Não é a nossa opção, e é importante explicar porquê. Com as bolsas de estudos, o Estado já apoia os estudantes, quer escolham uma universidade pública, quer privada. O que normalmente falta complementar são os custos associados à vida académica: residência, alimentação, deslocações, sobretudo para quem estuda fora da zona de residência. O que estamos a fazer é reforçar as bolsas de estudos. Para as famílias, isso já representa gratuitidade, porque não pagam a universidade. E estamos a complementar esse apoio com residências universitárias, porque é aí que está o encargo adicional maior para a família. As residências são pagas, mas a preços muito inferiores aos do mercado. A oferta que temos hoje na Uni-CV, é limitada. Então, estamos a afectar 233 casas que estão a ser concluídas na Praia e em São Vicente, para receber estudantes, a preços sociais a ser acordados com as universidades. Esse é o mecanismo. Depois, pretendemos introduzir subvenções para famílias cujos rendimentos não permitam suportar o preço da residência universitária. É dentro deste quadro que trabalhamos, e é importante esclarecer essa ideia de lançar slogans de ensino superior gratuito, sem ver o conteúdo. A bolsa de estudos representa gratuidade para quem a recebe. Se temos hoje uma procura ainda não satisfeita no ensino superior, a resposta é aumentar o número de bolseiros e criar condições para que o número de residências seja razoável para atender os estudantes que se deslocam das suas zonas de origem.

Em relação aos transportes, a situação tem sido algo caótica: privatização, desprivatização, a TACV a abandonar e depois a retomar os voos inter-ilhas. Reconhece que os modelos escolhidos falharam?

Não. Não falharam e não tem nada de caótico.
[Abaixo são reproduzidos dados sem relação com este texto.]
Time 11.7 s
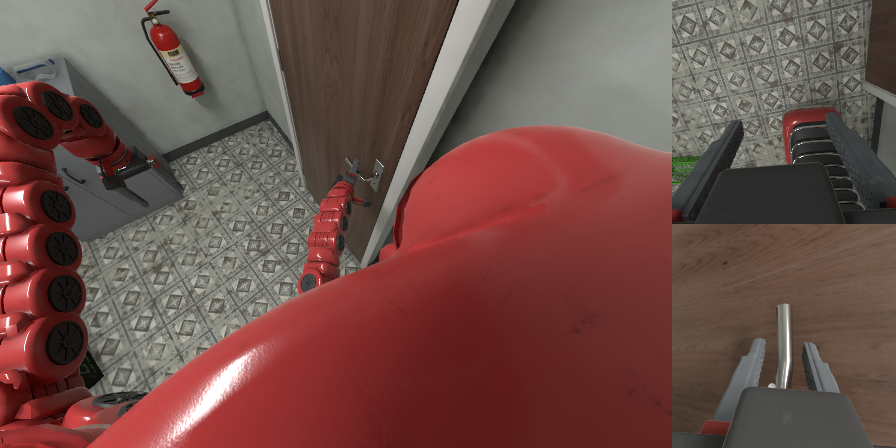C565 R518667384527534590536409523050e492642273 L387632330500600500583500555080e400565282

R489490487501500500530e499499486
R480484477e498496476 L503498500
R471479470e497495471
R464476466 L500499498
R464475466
O essencial aqui é se você mantém oferta ou não de transportes.

Mas foram opções que não deram certo.

Mesmo durante a covid e outras crises, não houve descontinuidade, não houve disrupção na oferta. Nos voos inter-ilhas houve até aumento de passageiros, frequências e ligações. O mesmo se passou nos transportes marítimos. Isso, sem prejuízo de momentos em que houve, e tem havido, avarias, problemas de manutenção e atrasos. O processo de privatização deu resultados, quando foi implementado. Apanhámos uma companhia que estava a falir, em estado vegetativo e conseguimos recuperá-la. Com o parceiro privado, funcionou bem até à covid, com vários voos internacionais a partir do Sal; quatro destinos para o Brasil; Lagos, na Nigéria; Dakar; vários destinos na Europa e Boston e Washington nos EUA. Funcionou. Com a pandemia, os aparelhos ficaram no chão, acumularam-se prejuízos, e foi necessário refazer a contratualização com a Iceland Air. Infelizmente, devido aos problemas que estavam a acumular na Islândia, não foi possível fazer a recuperação e o cumprimento da segunda contratualização estabelecida com a empresa. Decidimos descontinuar essa privatização. O Estado assumiu o capital alienado e a empresa na totalidade. Nos transportes aéreos inter-ilhas, tivemos a Binter, e depois a Bestfly, que teve alguns problemas no seu funcionamento, mas mesmo com esses problemas todos, das companhias, não deixou de haver voos e ligações.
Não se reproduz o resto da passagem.